A bit like Ha Joon-Chang’s 23 Things They Don’t Tell You About Capitalism, Lehmann’s book has 26 chapters—including The Constitution, Wired Magazine, Damien Hirst—that are a bit more likely to illuminate the present age than, say, recycled work of Harvard economists. His short essays on the TARP, the stock market, Alan Greenspan, and Ayn Rand could easily have descended into snark, despair, or jeremiad. But Lehmann moves beyond those exhausted styles to the bracing concluding chapter of his book (called “Our Language Problem”).
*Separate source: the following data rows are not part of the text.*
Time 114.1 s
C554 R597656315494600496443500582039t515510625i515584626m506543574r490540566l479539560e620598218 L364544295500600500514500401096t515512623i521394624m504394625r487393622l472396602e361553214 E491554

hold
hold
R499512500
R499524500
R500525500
It has become common for progressive reformers to complain that, if only the filibuster were abolished, all manner of positive legislation would be unleashed. Lehmann recurs back to the work of Henry Demarest Lloyd to argue that something much more troubling ails America. Recalling Jill Lepore’s diagnosis of a “death of compassion” in a Tea Party age, Lehmann worries that “excess and greed [have] disfigured not merely our public institutions, but also our innermost characters. . . .[effecting] a sundering the most vital connections that one person can feel for another in a community of shared moral interest” (218). Like Lloyd, he does not appear to believe that “our business rulers are worse men in kind than ourselves,” since the “predominant mood is the more or less concealed regret of the citizens that they have not been able to conceive and execute the same lucky stroke” (227). Until that cultural style decays, there’s little hope for positive political change in the US, no matter how institutions evolve.

Near the beginning of the book, Lehmann writes:

One might reasonably ask what it would take for the basic truths of class division to sink in on today’s American scene, after the reckless expansion of our paper economy has consigned entire productive sectors of business enterprise into the dustbin of history; after the bailed-out financier class continues to rack up obscene performance bonuses on the government dime; after the securitization of debt has left millions of American homes foreclosed, and millions more underwater. Instead, we remain in thrall to an unserious liberalism that continues to entrust most major economic policy decisions to career investment bankers, and to a conservative movement rhetoric that equates “populism” with heartland-approved consumption habits and . . . culture-wars posturing.

I don’t know “what it would take,” either. But I do think that Lehmann’s book, a fitting cultural studies companion to the political science of Hacker, Pierson, and Bartels, is a step toward waking up a democracy slowly dismantling its greatest economic achievements in the name of “growth,” stock market returns, and efficient markets.